Commentary Par XXXI 79-81

For the figural equation, Beatrice as Dante's 'Christ,' see Hollander (Holl.1969.1), p. 261.  After calling attention to the poet's last words to Virgil in the poem ([Purg XXX 51]), 'Virgilio a cui per mia salute die'mi' (Virgil, to whom I gave myself for my salvation), he then continues as follows, discussing this tercet: 'At Dante's beginnings we do well to have in mind his endings, and vice versa.  It is Beatrice, the figure of Christ, who brings Dante to salvation; it is Virgil who brings Dante to Beatrice.  Dante does not (and did not in the Vita nuova) use the word salute lightly.  His last words to Virgil give him the highest function anyone less than Christ can perform, and that is to bring another to Christ.'  In this vein, see Scott (Scot.1973.1), p. 570.  See also Iannucci (Iann.1995.2), p. 483 (citing his earlier article [Iann.1979.1]), who also notes Beatrice's Christlike attributes in this passage (as, once again, does Scott [Scot.2002.1], p. 486).  This has become more or less the standard interpretation of those considered by some in Italy to be part of a so-called scuola americana, 'the American school' (of Dante studies).  And see Pasquini (Pasq.2001.1), p. 254, remarking on the 'near-heterodoxy' of these verses.

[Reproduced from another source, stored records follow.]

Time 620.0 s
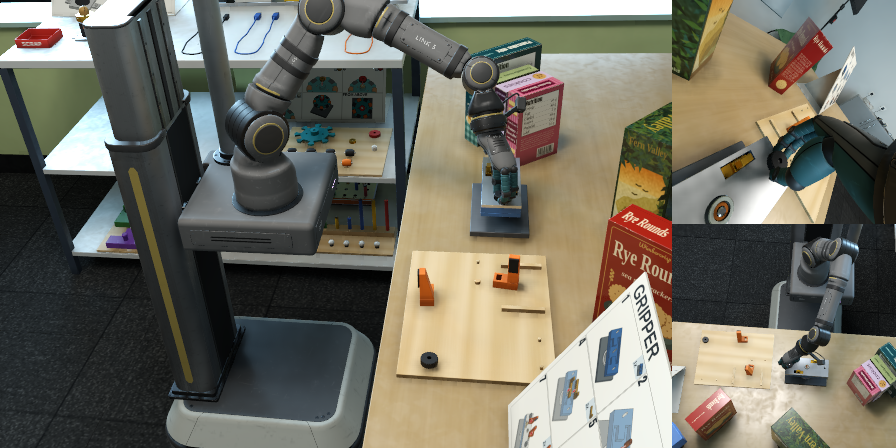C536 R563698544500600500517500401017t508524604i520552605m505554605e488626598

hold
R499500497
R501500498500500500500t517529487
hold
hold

To be honest, this reading seems so obvious that one feels apologetic for harping on it.  However, to understand what blinders Dantists accustomed themselves to wearing whenever they came near the border of so 'blasphemous' a theologized poetic for the poem, see the allegorizing glosses of such as Benvenuto da Imola (comm. to this tercet).  In his reading (and he is far from being alone in it), Beatrice becomes 'theology' who comes down to this 'hell on earth' (our world, not Limbo) in order to bring her message to all mortals (including, we assume, Dante Alighieri).  This is so flagrantly wrongheaded that one has to admire Benvenuto at least for his stubbornness in not yielding to a Christological interpretation of Beatrice nor to a personal one of Dante, who, in his treatment, is only a stand-in for all humankind.  This, one of the most personal moments of the Commedia, is thus turned into a kind of simple-minded version of an uplifting moral tale, one only implausibly attributed to the genius of Dante.  Reviewing responses to this passage in the DDP, one finds the word 'Christ' only in Singleton's commentary (DDP Singleton.Par.XXXI.91) of 1975.  How did (or does) anyone read this passage and not think of Christ's descent into Hell and His subsequent harrowing of the Hebrew saints?  However, not even Giacalone, the first commentator who presents himself as a follower of the figural interpretation sponsored first by Auerbach (cited by him in 56 glosses) and then by Singleton (cited in 25), responds as one might have expected he would to this provocation.  It is surely more shocking that Singleton, who only mentions Auerbach once in his commentary, not even on that occasion (his gloss to [Purg XII 40-42]) refers to Auerbach's discussions of Dante's figural technique (something Singleton never did in any of his publications; see Hollander [Holl.2001.1], p. 38).  Talk about Harold Bloom's 'anxiety of influence'!